El doctor Agustín Serés plantea nuevos retos en el 25 aniversario de la Asociación
HUESCA.- El doctor Agustín Serés, una autoridad a nivel mundial sobre genética y Síndrome de Down, animó ayer en Huesca a la sociedad a asumir nuevos retos para dignificar la vida de las personas que padecen esta alteración cromosómica. "Nadie conoce sus límites", proclamó en una conferencia,
en la que también espetó: "Es la hora del Síndrome de Down, no la dejemos escapar".
El doctor acudió a la capital oscense para participar en la celebración de las bodas de plata de la Asociación Down Huesca, que se constituyó oficialmente hace 25 años, el 20 de marzo. Se da la circunstancia de que la ONU no decidió hasta diciembre de 2011 designar el 21 de marzo para conmemorar el Día Mundial del Síndrome de Down.

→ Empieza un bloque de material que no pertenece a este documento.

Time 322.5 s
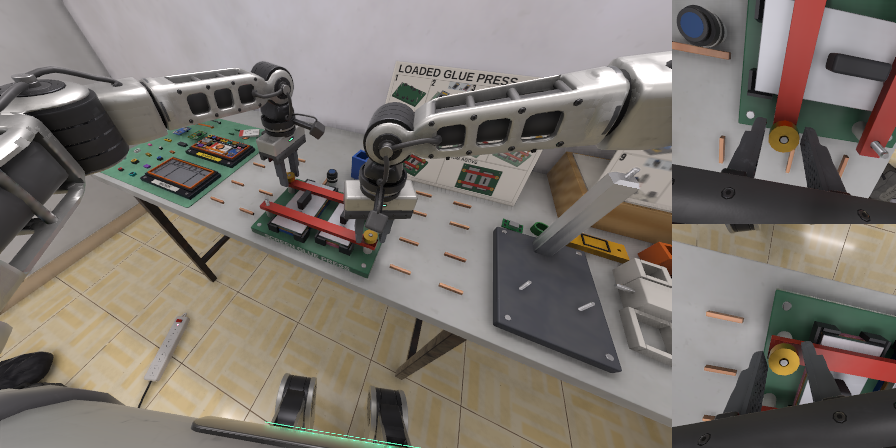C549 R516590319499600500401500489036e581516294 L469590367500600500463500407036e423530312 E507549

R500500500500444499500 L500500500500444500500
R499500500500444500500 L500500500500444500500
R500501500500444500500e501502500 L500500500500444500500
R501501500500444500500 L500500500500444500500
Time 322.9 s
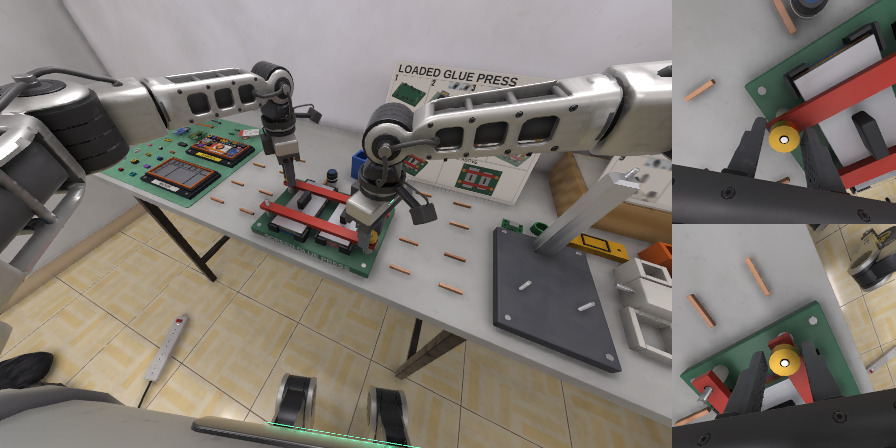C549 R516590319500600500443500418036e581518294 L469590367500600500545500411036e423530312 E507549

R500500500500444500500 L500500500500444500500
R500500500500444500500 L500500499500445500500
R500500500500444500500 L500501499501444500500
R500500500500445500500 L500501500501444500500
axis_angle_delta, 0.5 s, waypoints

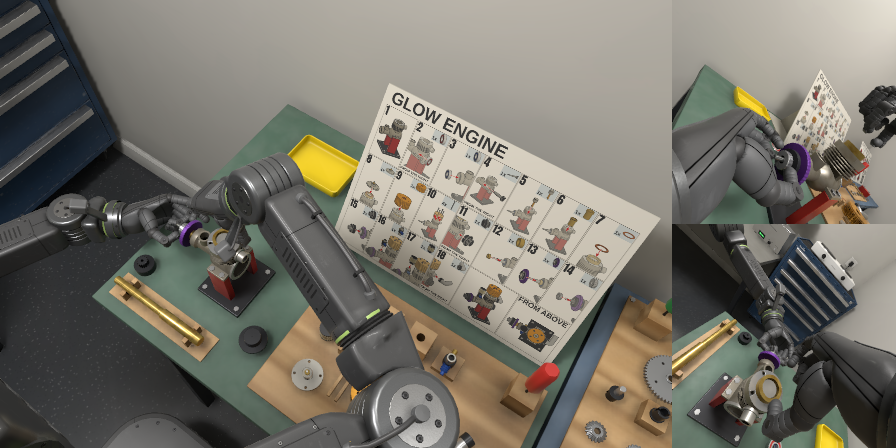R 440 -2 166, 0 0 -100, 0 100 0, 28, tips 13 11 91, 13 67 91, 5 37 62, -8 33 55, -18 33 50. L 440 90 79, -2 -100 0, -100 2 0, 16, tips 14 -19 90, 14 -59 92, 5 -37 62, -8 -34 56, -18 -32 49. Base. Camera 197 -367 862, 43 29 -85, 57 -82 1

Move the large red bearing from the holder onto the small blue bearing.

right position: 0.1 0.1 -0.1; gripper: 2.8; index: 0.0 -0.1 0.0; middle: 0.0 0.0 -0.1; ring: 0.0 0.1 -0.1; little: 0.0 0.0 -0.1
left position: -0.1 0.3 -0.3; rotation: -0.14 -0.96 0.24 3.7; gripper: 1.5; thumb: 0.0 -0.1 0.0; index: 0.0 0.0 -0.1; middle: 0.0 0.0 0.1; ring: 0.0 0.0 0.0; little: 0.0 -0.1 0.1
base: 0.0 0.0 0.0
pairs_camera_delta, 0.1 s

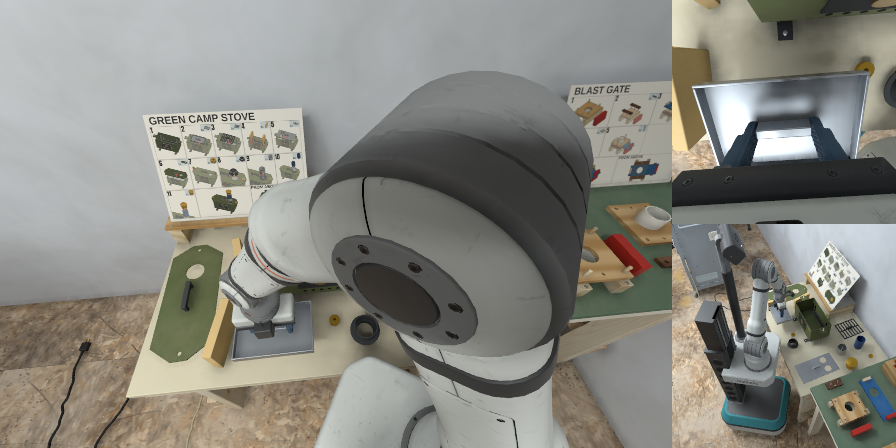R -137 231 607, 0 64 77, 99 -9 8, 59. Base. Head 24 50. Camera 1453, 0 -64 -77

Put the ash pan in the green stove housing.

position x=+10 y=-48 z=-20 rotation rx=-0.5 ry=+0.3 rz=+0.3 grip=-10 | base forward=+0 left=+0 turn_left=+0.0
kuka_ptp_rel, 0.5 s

Down Huesca celebró ayer en el Palacio de Congresos su efeméride, con un acto en el que además de algunas intervenciones se inauguró en las inmediaciones de este espacio un reloj de sol diseñado por el propio Agustín Serés.
Al acto asistieron el alcalde de la ciudad, Luis Felipe, el concejal de Derechos Sociales, Manuel Rodríguez, la diputada de Asuntos Sociales, Susana Blanes, el director provincial del IASS, Eloy Torre, las concejalas Ana Alós y Teruca Moreno, y el expresidente de la DPH, Rodolfo Aínsa, entre otras personalidades.

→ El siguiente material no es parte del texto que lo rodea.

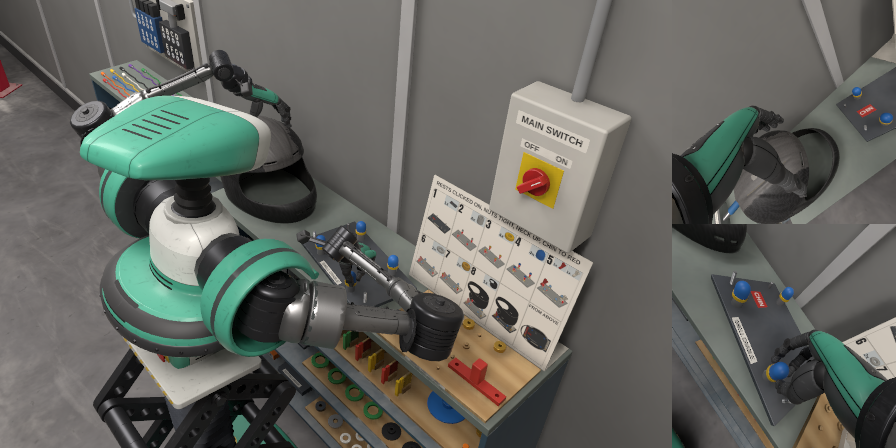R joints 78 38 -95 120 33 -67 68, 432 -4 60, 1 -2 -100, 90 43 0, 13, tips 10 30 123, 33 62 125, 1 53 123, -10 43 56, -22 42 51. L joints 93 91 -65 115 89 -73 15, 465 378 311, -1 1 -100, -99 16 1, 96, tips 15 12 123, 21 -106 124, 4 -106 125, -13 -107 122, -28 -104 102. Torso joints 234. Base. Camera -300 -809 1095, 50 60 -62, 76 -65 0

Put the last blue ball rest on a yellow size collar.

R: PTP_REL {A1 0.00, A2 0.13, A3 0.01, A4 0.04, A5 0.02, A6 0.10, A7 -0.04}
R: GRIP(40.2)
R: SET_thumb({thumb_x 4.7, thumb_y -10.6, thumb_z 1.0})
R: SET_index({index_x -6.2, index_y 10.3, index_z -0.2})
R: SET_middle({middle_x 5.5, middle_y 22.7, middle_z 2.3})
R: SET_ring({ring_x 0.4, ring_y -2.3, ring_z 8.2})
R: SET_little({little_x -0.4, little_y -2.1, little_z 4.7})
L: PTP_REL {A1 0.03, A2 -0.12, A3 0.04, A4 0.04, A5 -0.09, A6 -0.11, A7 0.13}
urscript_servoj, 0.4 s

El genetista comenzó su conferencia, titulada Algo más que el Síndrome de Down, recordando que estos términos se utilizan para referirse a personas y no a enfermos, y planteó nuevos retos y desafíos para avanzar en su bienestar. Para ello, según dijo, hay que superar la "imposibilidad de ánimo" que tiene la sociedad, que en su opinión "se ve frenada por algunos lastres como la ignorancia, la falta de reflexión, el miedo a errar o la pereza".
Advierte también una sensación de impotencia que se sustenta en justificaciones como la carencia de recursos, pero que en realidad incurren en el autoengaño. "Creemos nuestras propias mentiras, que los culpables son los demás, que la genética lo domina todo, y somos muy soberbios, no queremos aprender de los demás, ya lo sabemos todo", señaló.

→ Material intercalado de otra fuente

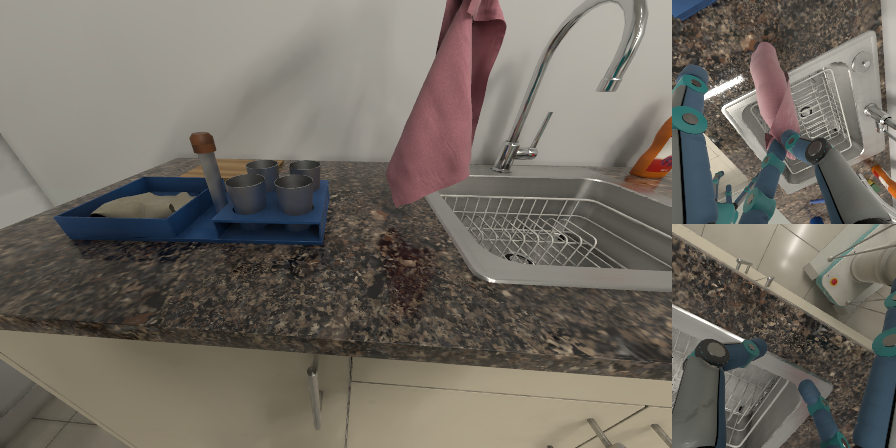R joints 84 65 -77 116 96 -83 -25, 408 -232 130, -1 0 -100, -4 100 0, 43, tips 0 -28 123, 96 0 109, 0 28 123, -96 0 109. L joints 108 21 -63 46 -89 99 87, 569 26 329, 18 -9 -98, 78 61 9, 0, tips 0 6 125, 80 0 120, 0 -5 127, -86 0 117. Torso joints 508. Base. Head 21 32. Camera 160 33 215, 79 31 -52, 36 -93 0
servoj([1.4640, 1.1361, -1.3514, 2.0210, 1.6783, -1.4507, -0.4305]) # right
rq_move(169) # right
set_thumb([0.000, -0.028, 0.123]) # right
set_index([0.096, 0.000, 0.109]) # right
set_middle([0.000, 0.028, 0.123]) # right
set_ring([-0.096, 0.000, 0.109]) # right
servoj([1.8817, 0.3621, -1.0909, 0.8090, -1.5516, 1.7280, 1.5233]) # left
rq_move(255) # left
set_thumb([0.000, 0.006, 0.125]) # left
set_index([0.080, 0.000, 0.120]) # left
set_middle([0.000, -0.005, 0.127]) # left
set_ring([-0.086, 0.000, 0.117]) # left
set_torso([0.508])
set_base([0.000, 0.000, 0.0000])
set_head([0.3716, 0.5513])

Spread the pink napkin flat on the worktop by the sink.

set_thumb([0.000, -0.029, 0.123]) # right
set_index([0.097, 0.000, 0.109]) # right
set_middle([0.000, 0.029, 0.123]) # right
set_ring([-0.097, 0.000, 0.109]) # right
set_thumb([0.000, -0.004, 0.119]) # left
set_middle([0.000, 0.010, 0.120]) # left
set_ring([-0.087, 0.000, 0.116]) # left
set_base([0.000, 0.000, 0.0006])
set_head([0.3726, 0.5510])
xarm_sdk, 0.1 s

Agustín Serés contrapuso algunos conceptos, por ejemplo compasión a pasión. "No es lo mismo luchar con pasión por algo, que es una actitud activa, mientras que la compasión no le interesa a nadie. La pasión abre nuevos caminos".
Enfrentó también la posibilidad de sobrevivir a vivir, quedarse en un rincón o gozar de una serie de derechos y libertades que se deben garantizar. Y destacó que no es lo mismo la implicación que el compromiso. "La primera supone participar, mientras que el compromiso implica dejarse la piel. Hay mucha gente que participa, pero no se compromete. Los comprometidos aportan más, pero hay que salir de nuestra zona de confort".
El doctor observó que hay gente que sólo ve los problemas, mientras otras personas aportan soluciones, y puntualizó que encontrar una salida es distinto a encontrar una solución. "Para solucionar hay que superar la apatía con creatividad, pasión, valentía y saber qué puedo hacer", indicó.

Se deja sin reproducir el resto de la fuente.